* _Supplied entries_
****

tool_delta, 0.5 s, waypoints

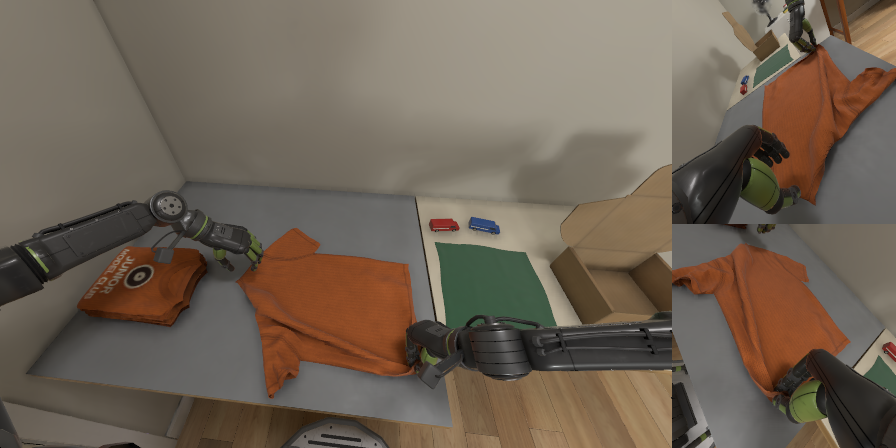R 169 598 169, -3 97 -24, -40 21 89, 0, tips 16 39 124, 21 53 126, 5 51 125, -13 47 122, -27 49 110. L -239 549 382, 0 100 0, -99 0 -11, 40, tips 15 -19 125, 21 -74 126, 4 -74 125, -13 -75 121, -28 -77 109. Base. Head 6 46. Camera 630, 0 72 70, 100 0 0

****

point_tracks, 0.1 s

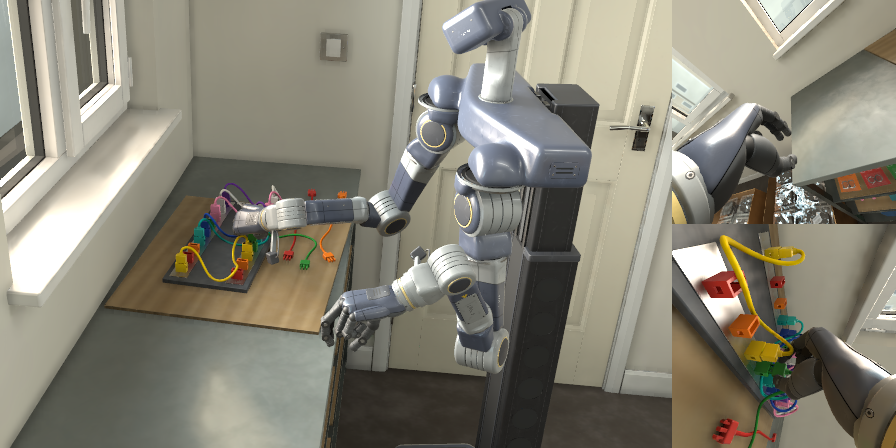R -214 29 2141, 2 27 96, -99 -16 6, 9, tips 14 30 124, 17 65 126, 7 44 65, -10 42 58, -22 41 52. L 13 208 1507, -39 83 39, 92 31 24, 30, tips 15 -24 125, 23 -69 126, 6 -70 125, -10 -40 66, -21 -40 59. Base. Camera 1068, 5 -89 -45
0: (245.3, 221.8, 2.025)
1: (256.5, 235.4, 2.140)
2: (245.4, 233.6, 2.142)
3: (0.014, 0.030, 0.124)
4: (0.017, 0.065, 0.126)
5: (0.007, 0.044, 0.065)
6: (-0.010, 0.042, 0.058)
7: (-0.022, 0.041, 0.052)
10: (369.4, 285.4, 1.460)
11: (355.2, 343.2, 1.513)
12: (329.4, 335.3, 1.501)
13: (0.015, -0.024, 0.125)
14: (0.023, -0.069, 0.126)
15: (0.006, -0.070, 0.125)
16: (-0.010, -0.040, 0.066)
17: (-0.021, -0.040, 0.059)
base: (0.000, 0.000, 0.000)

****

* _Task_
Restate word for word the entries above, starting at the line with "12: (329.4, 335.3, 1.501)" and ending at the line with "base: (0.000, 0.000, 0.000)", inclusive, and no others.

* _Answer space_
12: (329.4, 335.3, 1.501)
13: (0.015, -0.024, 0.125)
14: (0.023, -0.069, 0.126)
15: (0.006, -0.070, 0.125)
16: (-0.010, -0.040, 0.066)
17: (-0.021, -0.040, 0.059)
base: (0.000, 0.000, 0.000)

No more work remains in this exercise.